For now, both parties can be accused of not being completely transparent on tax and spend. The Tories have promised a series of tax cuts or tax changes, as well as mandatory national service, funded by various spending cuts including on welfare. There is scepticism over the feasibility of these. Labour has not matched these but Reeves has promised not to raise taxes on working people and ringfenced national insurance, income tax and VAT as triple-lock-protected. At present, spending cuts – planned by Jeremy Hunt as Chancellor – are priced in – but the feeling is both the Tories and Labour could struggle to enact them.

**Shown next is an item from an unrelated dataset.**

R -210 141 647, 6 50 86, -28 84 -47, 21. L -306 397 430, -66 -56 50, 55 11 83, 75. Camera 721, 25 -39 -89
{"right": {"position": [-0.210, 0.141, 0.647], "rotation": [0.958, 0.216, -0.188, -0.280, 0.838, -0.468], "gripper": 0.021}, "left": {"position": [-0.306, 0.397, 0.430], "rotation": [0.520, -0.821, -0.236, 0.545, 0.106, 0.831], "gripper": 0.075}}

Therefore both parties can be accused of not being frank with the public about the choices that could be coming down the track. But given Labour are 20 points ahead, this is really a problem for Starmer rather than Sunak. The Tories can promise many things – there is very little chance they will be around to have to try to deliver it. It is a Labour government that will have to contend with tricky finances, tax promises and unsympathetic markets.

It’s why Starmer has almost sounded Trussite in his focus on the need for economic growth – he suggested he doesn’t need to get into tax rises or borrowing as he will create economic growth. His team insist they mean it – that growth will be front and centre as the alternative is tax rises or borrowing.

“The manifesto was actually really bold despite some of the commentary,” says a Labour aide. “It shows how we would be focused on economic growth from day one and that will occupy a lot of ministers’ time.” That means radical decisions on planning reform early on as the party tries to go for growth.

The risk, however, is if that fails and Reeves is left having to debate tweaking her fiscal rules and other unpalatable decisions. The fact that Starmer last week defined a working person as someone who could not get the cheque book out when in trouble has rung alarm bells for some middle-class voters. Would they find their taxes going up on the grounds that they are more comfortable so don’t fit the definition?

Notably, Starmer later tried to walk back from his comments and reassure such voters. If his growth agenda falters, difficult decisions are coming, and fast. For a party that looks set to win a big majority on a comparatively low vote share, the risk is that the public will feel taken aback if these decisions have to be made.